Парни в серых робах бодро раскидали холмик, и вскоре в раскопе показалась немного облупившаяся палисандровая колода. Гроб неожиданно легко вынырнул из могильных пучин и, понуждаемый веревками, всплыл на поверхность. Ловко орудуя гвоздодерами, могильщики вынули скрипучие гвозди и сняли крышку.
Кто-то из понятых преждевременно вскрикнул и торопливо зажал платком нос, но в гробу не оказалось ничего ужасающего. В атласном футляре, любовно отделанном фестонами и рюшами, покоился заплесневелый кокон. Этот сверток вряд ли мог быть телом покойного, скорее ногой, рукой или каким-нибудь иным важным членом, уцелевшим в катастрофе.
Сельдерей присел на корточки рядом с гробом и хладнокровно развернул могильные пелены. В его руках оказалась старая, темная от старости деревянная марионетка: кукла Буратино с длинным носом, дерзко задранным вверх. Крестовина с веревками была срезана не так давно, и обрывки пеньки еще болтались на ее запястьях и щиколотках.
Во всеобщей тишине раздался мефистофельский хохот Обуянова:
— Ай-да Герман! Ай-да сукин сын!
— Постойте, ну как же это? А гражданская панихида? А прощание у гроба?!! — по-женски всплеснул руками Шмалер.
— А где же сам Парнасов? Бред! Мистификация! Фарс! — возмущенно шумели понятые.

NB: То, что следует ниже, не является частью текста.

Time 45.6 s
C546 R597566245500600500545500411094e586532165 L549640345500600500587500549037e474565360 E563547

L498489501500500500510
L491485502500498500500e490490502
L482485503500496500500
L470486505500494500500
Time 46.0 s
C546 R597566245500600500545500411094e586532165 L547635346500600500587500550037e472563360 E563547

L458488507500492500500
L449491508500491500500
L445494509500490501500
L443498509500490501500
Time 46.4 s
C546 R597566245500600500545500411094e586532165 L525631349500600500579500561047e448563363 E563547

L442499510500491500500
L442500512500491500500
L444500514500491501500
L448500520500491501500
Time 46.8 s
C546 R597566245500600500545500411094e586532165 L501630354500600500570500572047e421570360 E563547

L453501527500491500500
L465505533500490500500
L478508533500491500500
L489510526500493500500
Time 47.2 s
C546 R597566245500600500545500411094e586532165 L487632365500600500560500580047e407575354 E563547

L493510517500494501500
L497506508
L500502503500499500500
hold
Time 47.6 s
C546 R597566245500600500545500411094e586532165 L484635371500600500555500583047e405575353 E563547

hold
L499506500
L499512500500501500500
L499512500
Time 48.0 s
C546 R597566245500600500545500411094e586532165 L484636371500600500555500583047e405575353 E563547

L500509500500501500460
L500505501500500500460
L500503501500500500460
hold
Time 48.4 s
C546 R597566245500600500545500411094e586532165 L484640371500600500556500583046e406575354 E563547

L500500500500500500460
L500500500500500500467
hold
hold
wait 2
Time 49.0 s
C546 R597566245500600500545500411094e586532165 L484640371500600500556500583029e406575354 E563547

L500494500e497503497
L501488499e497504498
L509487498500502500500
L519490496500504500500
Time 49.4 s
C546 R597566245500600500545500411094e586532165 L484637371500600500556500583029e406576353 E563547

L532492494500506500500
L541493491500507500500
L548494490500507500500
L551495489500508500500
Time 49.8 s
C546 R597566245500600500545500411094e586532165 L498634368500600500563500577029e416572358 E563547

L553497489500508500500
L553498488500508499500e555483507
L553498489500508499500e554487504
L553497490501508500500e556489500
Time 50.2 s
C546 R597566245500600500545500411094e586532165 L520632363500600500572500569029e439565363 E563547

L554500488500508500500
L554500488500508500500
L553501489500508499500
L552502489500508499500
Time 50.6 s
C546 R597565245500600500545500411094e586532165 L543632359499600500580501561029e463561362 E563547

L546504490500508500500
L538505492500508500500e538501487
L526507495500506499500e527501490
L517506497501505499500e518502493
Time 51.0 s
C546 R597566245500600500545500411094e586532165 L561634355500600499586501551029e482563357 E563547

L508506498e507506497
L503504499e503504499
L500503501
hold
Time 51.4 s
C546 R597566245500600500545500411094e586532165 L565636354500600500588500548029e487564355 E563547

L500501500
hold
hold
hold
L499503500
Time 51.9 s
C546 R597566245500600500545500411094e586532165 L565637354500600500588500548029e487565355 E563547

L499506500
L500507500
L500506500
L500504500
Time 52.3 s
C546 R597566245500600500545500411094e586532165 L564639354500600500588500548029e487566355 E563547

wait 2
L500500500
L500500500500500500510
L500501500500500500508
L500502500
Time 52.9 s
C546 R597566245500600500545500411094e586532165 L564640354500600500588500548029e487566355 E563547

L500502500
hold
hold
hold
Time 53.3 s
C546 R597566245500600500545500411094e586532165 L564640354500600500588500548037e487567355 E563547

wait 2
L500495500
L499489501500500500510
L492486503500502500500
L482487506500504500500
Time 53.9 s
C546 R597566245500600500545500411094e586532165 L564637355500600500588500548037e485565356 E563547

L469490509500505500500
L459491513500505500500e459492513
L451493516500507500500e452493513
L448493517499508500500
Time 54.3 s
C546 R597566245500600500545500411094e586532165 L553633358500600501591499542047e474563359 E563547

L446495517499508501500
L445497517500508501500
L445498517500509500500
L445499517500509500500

— Похороны Буратино? Глупая шутка, — зловеще констатировал Сельдерей и скомандовал: — Могилу восстановить, и все свободны!
* * *
Полковник Семен Семенович Сельдерей вполне мог бы подписаться под бессмертным пожеланием классика: «Собрать все книги бы, да сжечь!», ибо не знал более пустого и никчемного занятия, чем чтение книг, особенно беллетристики. Проходя мимо книжных развалов, он ощущал почти трупный смрад, и уж заставить его взять в руки, а тем более читать эту макулатуру можно было лишь под дулом пулемета. И этот день настал, разве что вместо дула у виска оказалась жестокая служебная необходимость.
Слишком грузный «Код Фулканелли» полковник сразу отложил в сторону, немного полистал «Тайну 9–1–1», посвященную теракту одиннадцатого сентября, пощупал увесистый кирпич романа «Кот в сабо» и остановился над самой зазывной книгой, с бравым эсэсовцем на глянцевой обложке и красивой девушкой славянской наружности, с головы до ног увешанной оберегами. Это был роман «Вещий лес», раннее и самое нахальное детище погибшего Парнасова.
«…Первый месяц войны опалил лица солдат горячкой наступления», — прочел Сельдерей, отстегнул бесполезную кобуру под мышкой и двинулся в дебри Вещего леса.